O picolé de Uberlândia que ganhou o país

Cláudia Almeida Pereira abriu sua sorveteria na cidade em 2003 e mudou o nome da empresa no ano seguinte

A ideia de colocar o sabor do cerrado no picolé rendeu à família Almeida a consolidação de uma empresa com abrangência nacional e, segundo a empreendedora Cláudia Almeida Pereira, proprietária da marca Frutos do Cerrado, em breve, com alcance internacional.

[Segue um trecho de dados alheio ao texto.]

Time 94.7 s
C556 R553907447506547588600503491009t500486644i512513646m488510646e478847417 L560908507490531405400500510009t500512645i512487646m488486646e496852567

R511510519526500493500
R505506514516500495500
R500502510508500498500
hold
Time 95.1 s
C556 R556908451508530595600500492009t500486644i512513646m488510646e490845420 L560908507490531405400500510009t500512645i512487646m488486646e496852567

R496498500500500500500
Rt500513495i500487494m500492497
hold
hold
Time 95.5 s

Há nove anos em Uberlândia, a empresária inaugurou na cidade a empresa Frutos do Cerrado. Nomes de frutos que dão sabores aos picolés pouco comuns para os mineiros como mamacadela, murici, araçá e mutamba integram o vocabulário da clientela da sorveteria que, inicialmente, comercializava sorvetes e vendia, diariamente, mil picolés por mês e hoje negocia 20 mil picolés e 3 mil litros de sorvetes por dia.

O negócio começou em 1996 com o patriarca Clóvis José de Almeida e a matriarca Milca Alves Lourenço por meio de uma sorveteria que a família possuía em Goiânia (GO), chamada Milka Sorvetes. “Meu pai conta que a inspiração dele para criar a sorveteria veio das lembranças de sua infância, quando a avó dele batia no liquidificador jatobá com leite em substituição ao achocolatado”, disse a empresária.

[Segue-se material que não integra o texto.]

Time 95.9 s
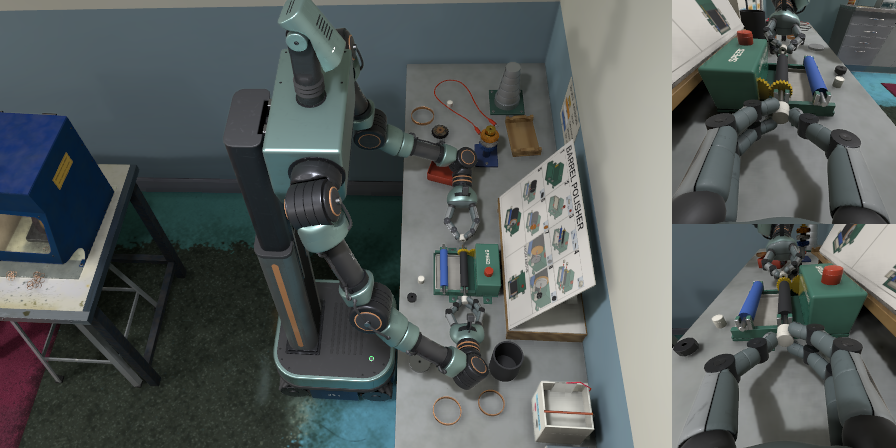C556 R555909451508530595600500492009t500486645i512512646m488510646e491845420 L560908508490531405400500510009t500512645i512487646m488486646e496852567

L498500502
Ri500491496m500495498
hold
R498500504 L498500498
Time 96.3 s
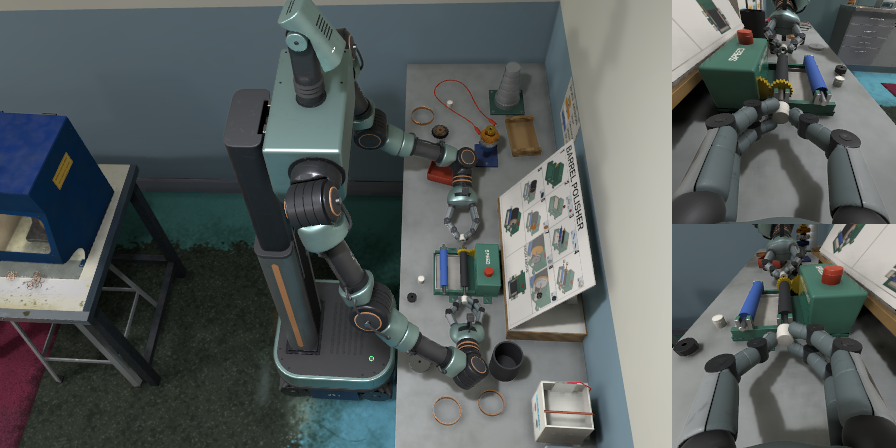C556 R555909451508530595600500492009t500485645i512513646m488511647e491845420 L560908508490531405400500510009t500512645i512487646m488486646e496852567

A boa aceitação do produto no mercado goiano motivou Cláudia Almeida Pereira a construir sua própria história no setor, em Uberlândia, em 2003. Sua primeira sorveteria na cidade foi instalada no bairro Santa Mônica, zona leste de Uberlândia. No ano seguinte, veio a mudança do nome Milka Sorvetes para Frutos do Cerrado.

De acordo com a empreendedora, seu pai também a ajudou no negócio. “Ele saía com o carrinho para a venda nas ruas, enquanto meu marido cuidava da produção”, afirmou.
A adaptação de sua empresa ao mercado uberlandense, segundo a empresária, teve como principal obstáculo o preço praticado pelas outras sorveterias. “Nosso picolé era vendido a R$ 0,60, enquanto o mercado local cobrava R$ 0,15”, disse Cláudia Almeida Pereira, que afirmou ter obtido retorno positivo dos clientes logo nos primeiros anos de funcionamento da empresa, apesar das dificuldades enfrentadas.

O aumento da demanda, de acordo com ela, motivou a venda do ponto no bairro Santa Mônica e a dedicação exclusiva da Frutos do Cerrado à produção dos picolés e sorvetes, pois o assédio de pessoas interessadas em abrir lojas para vender seus produtos só aumentava.

A empreendedora disse que, neste período, a produção feita em sua empresa passou para uma área maior e a marca Frutos do Cerrado também foi expandida, tendo ficado conhecida no interior de São Paulo, além de ter passado a contar com um centro de distribuição de produtos em Belo Horizonte.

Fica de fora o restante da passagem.